Выбрать главу

В тот первомайский день, несмотря на огромный соблазн как-то прорваться сквозь оцепление, я решил дождаться темноты и только под ее покровом выйти с оцепленной территории порта.

Время тянулось медленно. Сильно хотелось спать и есть, но расслабиться, а тем более отдохнуть в укромном местечке, разумеется, было нельзя: надо было внимательно следить, чтобы не нарваться на кого-либо из служащих, и одновременно поглядывать в сторону оцепления, чтобы не прозевать момента, когда его снимут. Успешное выполнение первой половины задания придавало мне силы и надежду на то, что вторая половина будет проведена столь же безукоризненно.

К вечеру полицейское оцепление было снято, в порту возобновилась нормальная жизнь. Я беспрепятственно покинул его, добрался до вокзала, сел на поезд и вскоре передал донесение в Москву. Когда я вернулся в приморский город и пришел в номер, мой товарищ Алексей Алексеевич все еще спал крепким сном. Европейские расстояния не сравнишь с нашими российскими, поэтому мне и удалось обернуться так быстро.

Я разбудил Алексея Алексеевича, поздравил его с Первым мая и выполненным заданием. Он порадовался моей удаче и сказал:

- Что ж, старина, кажется, мы неплохо провели первомайский праздник?

- Куда лучше. Особенно ты! Он рассмеялся.

- Не было бы счастья, да несчастье помогло. Отоспался за весь год. Спасибо, Яков!

В ту пору меня звали Яковом Ивановичем, и я носил свою шестую конспиративную фамилию.

Веселые, в приподнятом праздничном настроении мы отправились "домой". Успех операции как-то заслонил от нас драматический смысл добытых сведений. Между тем до войны оставалось чуть более семи недель.

Ее начало застало меня вдали от Родины. Я побывал во многих странах, видел, как благопристойная Европа ощетинилась штыками. В воздухе густо запахло порохом. Куда ни глянешь - всюду черные и коричневые мундиры да фашистская свастика.
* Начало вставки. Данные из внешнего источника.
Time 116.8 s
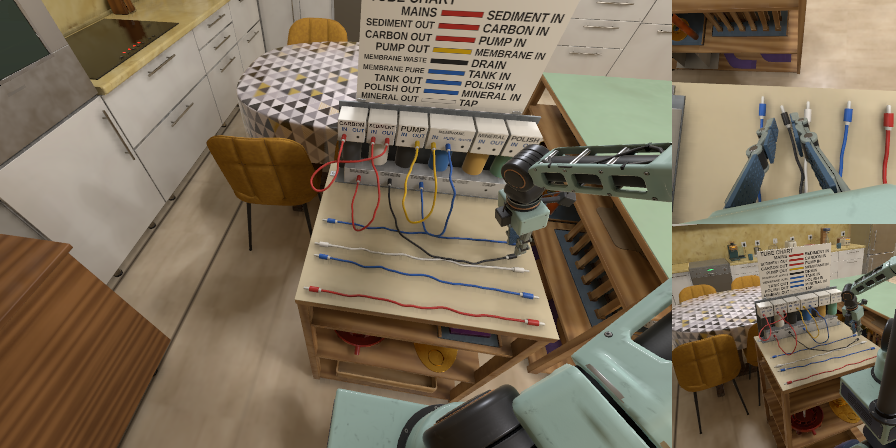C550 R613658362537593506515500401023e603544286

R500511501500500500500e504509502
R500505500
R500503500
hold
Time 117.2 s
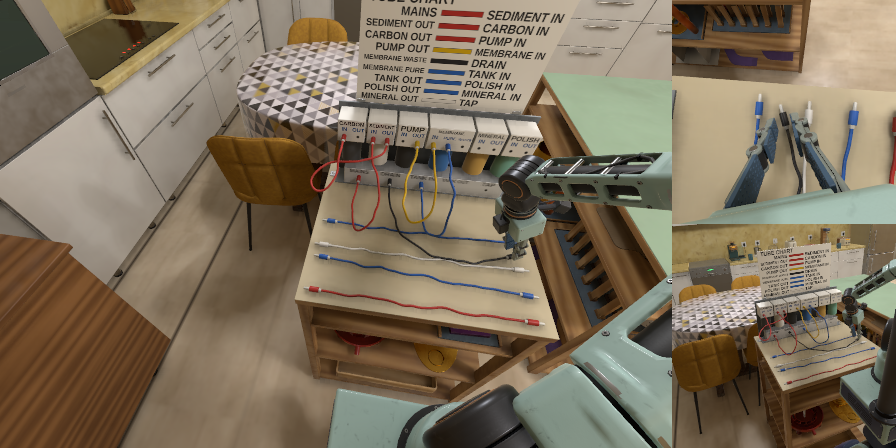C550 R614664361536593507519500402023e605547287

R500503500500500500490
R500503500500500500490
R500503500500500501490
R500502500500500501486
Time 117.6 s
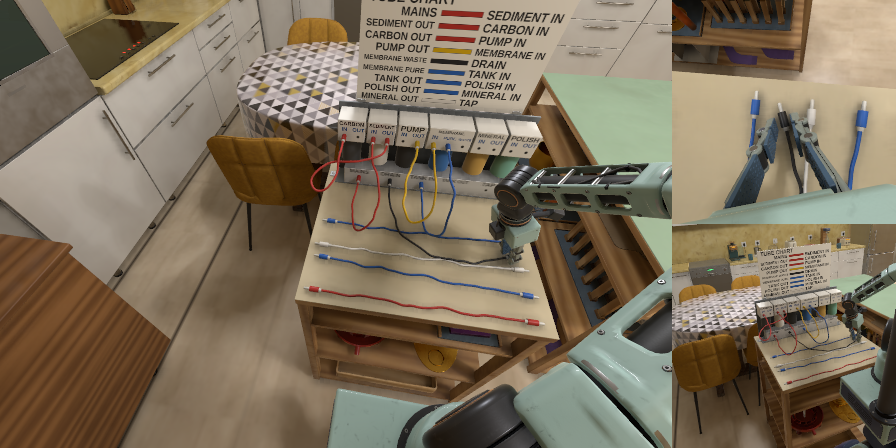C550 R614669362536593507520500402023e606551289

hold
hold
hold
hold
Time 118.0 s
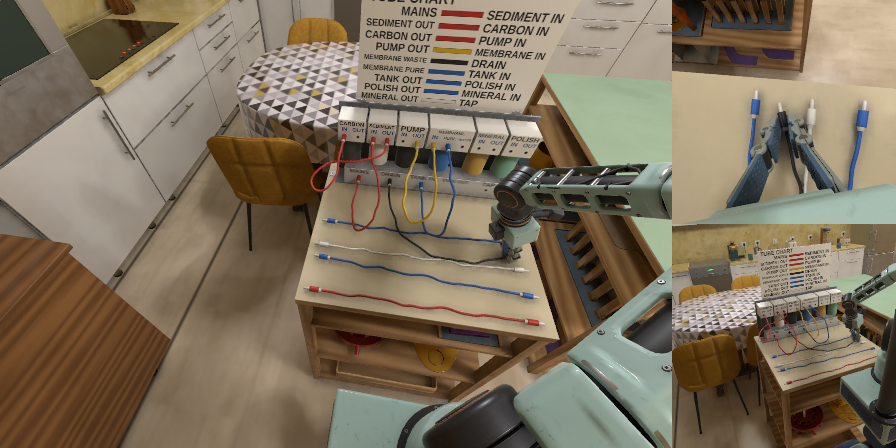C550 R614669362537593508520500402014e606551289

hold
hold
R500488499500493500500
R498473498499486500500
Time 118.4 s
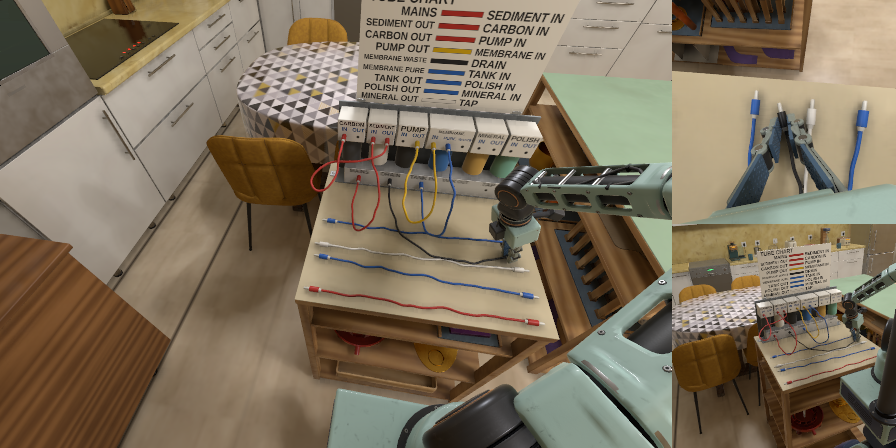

Но свободолюбивые народы континента уже поднимались на борьбу с оккупантами. Особенно явственно это ощущалось в Югославии. Гитлеровцы не на шутку были встревожены действиями партизан, которые то и дело устраивали нападения на их учреждения и коммуникации. Там я установил связи с людьми, близкими к Сопротивлению, и даже получил приглашение пойти командиром в партизанский отряд.

- В горах,- говорили мне югославы,- много отрядов. Но им не хватает воинского мастерства и командных кадров. Вы опытный офицер, вы наш русский брат, вас примут с большой радостью!

Мой путь лежал тогда на Родину. Маршрут проходил через одну нейтральную страну, которая, однако, могла неожиданно присоединиться к фашистскому блоку, и тогда мне не удалось бы выбраться из-за рубежа. Предвидя такой оборот событий, я решил, что если останусь в Европе, то непременно подамся к югославским партизанам. Ненависть к врагу, нагло вторгшемуся на советскую землю, звала к оружию, в жестокий, беспощадный бой.

А пока, выполнив все возложенные на меня поручения, я оставался не у дел, находился на положении транзитного пассажира и стороннего наблюдателя. Роль незавидная и обидная, особенно в период войны.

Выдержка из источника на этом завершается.